Shouting and Screaming: Why Parents Yell at Their Children

the ups, downs, and peaks of the parenting mountain-climb
parenting stress family children shout
© Can Stock Photo Inc. / fizkes

I am a psychologist. I have spent my life’s work studying the developing child and the impact of parenting on child development. I know this field inside and out, backwards and frontwards. I know that a parenting approach that is both firm and kind is key. I know that being the kind of parent who has swagger and confidence, and who is themselves regulated and settled, will create the best sort of environment in which any child can thrive.

And yet, I have yelled at my kids.

Yup. I have done it. Many times. And I will probably do it again. So why is it that even though I have all this expertise, I sometimes still succumb to a yelly, shouty outburst? Why is it that as parents we can have the best of intentions to stay calmly in charge, but may still resort to yelling up a storm?

SHOUTING FROM THE MOUNTAINTOP

It has been said that the longest road to be traveled is the one that leads from the head to the heart. While you can know everything there is to know about good parenting, actually practicing those things in a heated moment may prove more difficult. This is the difference between brain knowledge and heart knowledge. When parent life overwhelms, it is the “programming” that you have acquired over your life that wants to take the lead. In those triggered moments you become an amalgamation of your various experiences (especially those of your childhood), your brain is no longer in charge, emotions become your leader, and yelling is the result.

To make sense of why this happens, I like to imagine standing on the peak of a mountain. The views from the top are truly stunning and more than anything we want to maintain our position at the peak. But the slopes are very steep. On one side of the mountain is the kind force. It buoys you up and helps you be a nurturing, understanding, and protective parent who, in terms of developmental stage and age, puts the bar just where your child can jump and provides a soft landing. On the other side of the mountain is the opposing firm force. It pushes you to define boundaries, rules, norms, and expectations with certainty and steadiness. It is based in routines and containment without being harsh. In order to maintain our precarious spot amidst the push and pull of these forces, we must find balance.

The tricky thing is that almost without exception, we don’t come into parenthood primed for maintaining the balance of kind and firm. Typically, our own experiences of how we were parented when we were children leak into our present-day parenting and we find ourselves repeatedly tumbling down one or the other side of the mountain.

There will always be threads that connect our reactive parenting moments to the reactions we had and experienced ourselves as children.

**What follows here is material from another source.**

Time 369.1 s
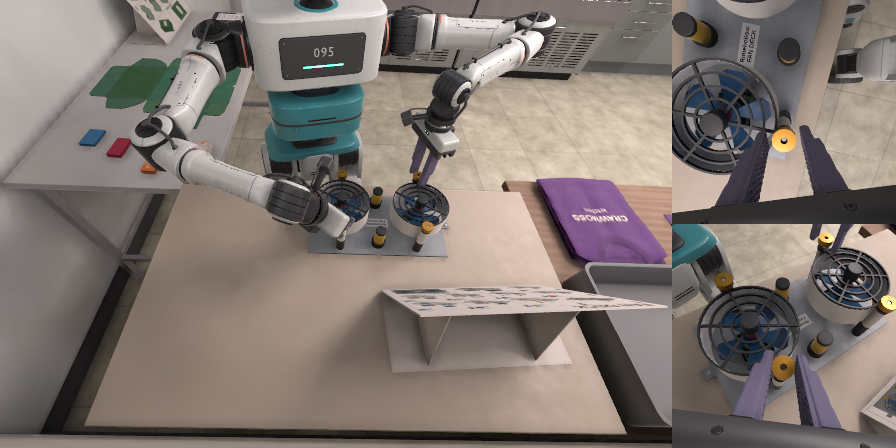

If the kind side is our subconscious “weakness”, we give up necessary firmness when we incline too far in that direction, often out of guilt or a sense of feeling overwhelmed. When this happens we are no longer perceived by our children as kind but as spineless and passive. In this state we are not likely speaking our truth with power and grace but are more likely full of resentment for all that we have given up in a thwarted effort to be kind and understanding. Our resentment mounts to the breaking point and—BAM!—yelling becomes the unintentional, desperate solution. This lapse into yelling creates more fodder for your guilt, which you attempt to assuage with overindulgent kindness. And so the cycle goes.

If, on the other hand, you tend to tumble down the firm side of the mountain, with kindness nowhere in sight to help you scrabble your way back up to balance on the peak, you are experienced by your children as being mean or even a bully. Unable to invoke your logical self, your standards for the things your child should be able to do become developmentally insensitive and you wonder how many more times and/or for how long are you going to have to constantly step in to deal with issues. Your child’s normal reactions and behaviors are viewed, through a distorted lens, as being disrespectful. Unable to remain in the present, your old experiences rear up and you explode in the face of pressures which convince you only yelling can relieve.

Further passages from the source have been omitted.